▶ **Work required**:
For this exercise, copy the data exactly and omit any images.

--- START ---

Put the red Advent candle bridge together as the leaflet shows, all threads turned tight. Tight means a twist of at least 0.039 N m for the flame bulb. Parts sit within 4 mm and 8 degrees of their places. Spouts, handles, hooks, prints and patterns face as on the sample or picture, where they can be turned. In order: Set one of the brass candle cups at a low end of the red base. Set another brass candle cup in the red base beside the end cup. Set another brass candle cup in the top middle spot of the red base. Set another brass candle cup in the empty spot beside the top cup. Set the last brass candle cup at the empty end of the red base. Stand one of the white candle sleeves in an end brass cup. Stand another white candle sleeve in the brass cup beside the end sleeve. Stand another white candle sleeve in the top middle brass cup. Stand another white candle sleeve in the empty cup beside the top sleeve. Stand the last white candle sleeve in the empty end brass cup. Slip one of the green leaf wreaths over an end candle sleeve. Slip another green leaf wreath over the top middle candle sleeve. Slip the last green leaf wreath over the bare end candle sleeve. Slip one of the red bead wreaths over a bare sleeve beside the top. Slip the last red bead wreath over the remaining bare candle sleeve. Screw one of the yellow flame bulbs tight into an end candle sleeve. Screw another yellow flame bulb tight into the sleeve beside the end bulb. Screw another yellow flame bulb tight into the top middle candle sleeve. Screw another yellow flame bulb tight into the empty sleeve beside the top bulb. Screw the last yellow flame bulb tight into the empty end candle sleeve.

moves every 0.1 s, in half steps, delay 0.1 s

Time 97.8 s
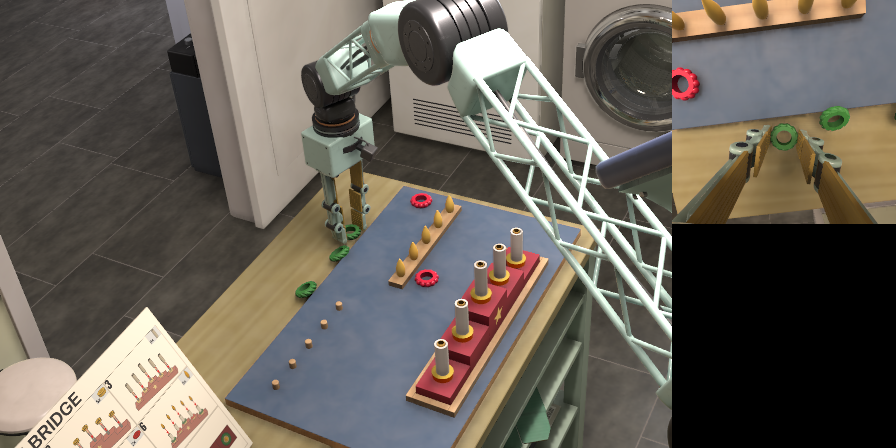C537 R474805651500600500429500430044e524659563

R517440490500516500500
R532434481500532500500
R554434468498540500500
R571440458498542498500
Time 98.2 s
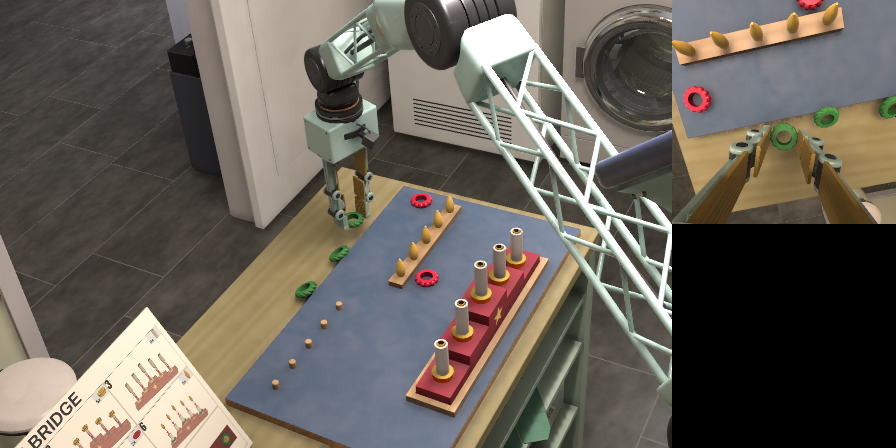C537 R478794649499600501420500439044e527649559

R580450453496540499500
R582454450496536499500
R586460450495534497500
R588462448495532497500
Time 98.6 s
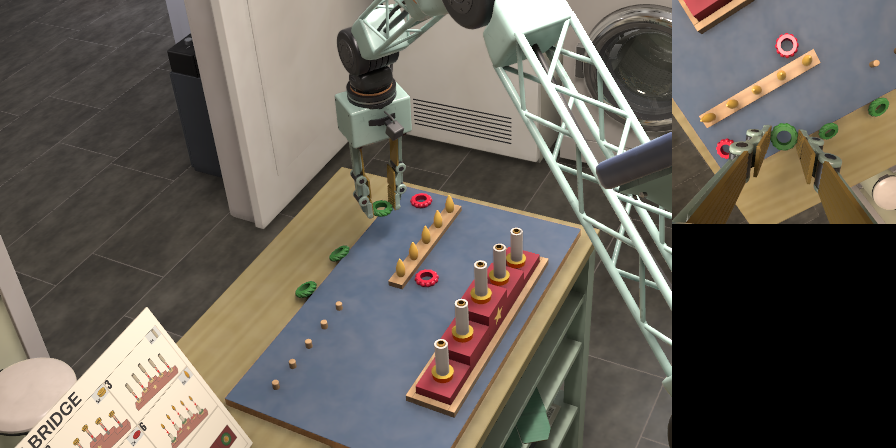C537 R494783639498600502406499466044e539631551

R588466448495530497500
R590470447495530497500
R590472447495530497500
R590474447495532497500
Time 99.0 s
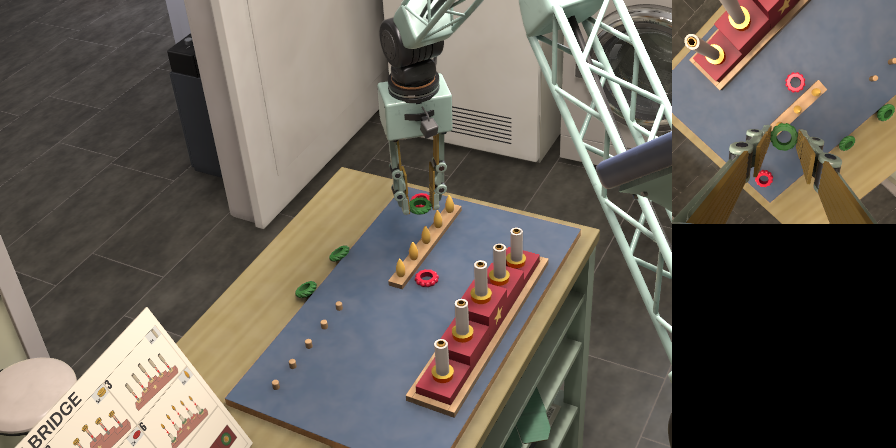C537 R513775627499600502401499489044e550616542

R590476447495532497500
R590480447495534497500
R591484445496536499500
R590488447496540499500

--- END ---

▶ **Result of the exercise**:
Put the red Advent candle bridge together as the leaflet shows, all threads turned tight. Tight means a twist of at least 0.039 N m for the flame bulb. Parts sit within 4 mm and 8 degrees of their places. Spouts, handles, hooks, prints and patterns face as on the sample or picture, where they can be turned. In order: Set one of the brass candle cups at a low end of the red base. Set another brass candle cup in the red base beside the end cup. Set another brass candle cup in the top middle spot of the red base. Set another brass candle cup in the empty spot beside the top cup. Set the last brass candle cup at the empty end of the red base. Stand one of the white candle sleeves in an end brass cup. Stand another white candle sleeve in the brass cup beside the end sleeve. Stand another white candle sleeve in the top middle brass cup. Stand another white candle sleeve in the empty cup beside the top sleeve. Stand the last white candle sleeve in the empty end brass cup. Slip one of the green leaf wreaths over an end candle sleeve. Slip another green leaf wreath over the top middle candle sleeve. Slip the last green leaf wreath over the bare end candle sleeve. Slip one of the red bead wreaths over a bare sleeve beside the top. Slip the last red bead wreath over the remaining bare candle sleeve. Screw one of the yellow flame bulbs tight into an end candle sleeve. Screw another yellow flame bulb tight into the sleeve beside the end bulb. Screw another yellow flame bulb tight into the top middle candle sleeve. Screw another yellow flame bulb tight into the empty sleeve beside the top bulb. Screw the last yellow flame bulb tight into the empty end candle sleeve.

moves every 0.1 s, in half steps, delay 0.1 s

Time 97.8 s
C537 R474805651500600500429500430044e524659563

R517440490500516500500
R532434481500532500500
R554434468498540500500
R571440458498542498500
Time 98.2 s
C537 R478794649499600501420500439044e527649559

R580450453496540499500
R582454450496536499500
R586460450495534497500
R588462448495532497500
Time 98.6 s
C537 R494783639498600502406499466044e539631551

R588466448495530497500
R590470447495530497500
R590472447495530497500
R590474447495532497500
Time 99.0 s
C537 R513775627499600502401499489044e550616542

R590476447495532497500
R590480447495534497500
R591484445496536499500
R590488447496540499500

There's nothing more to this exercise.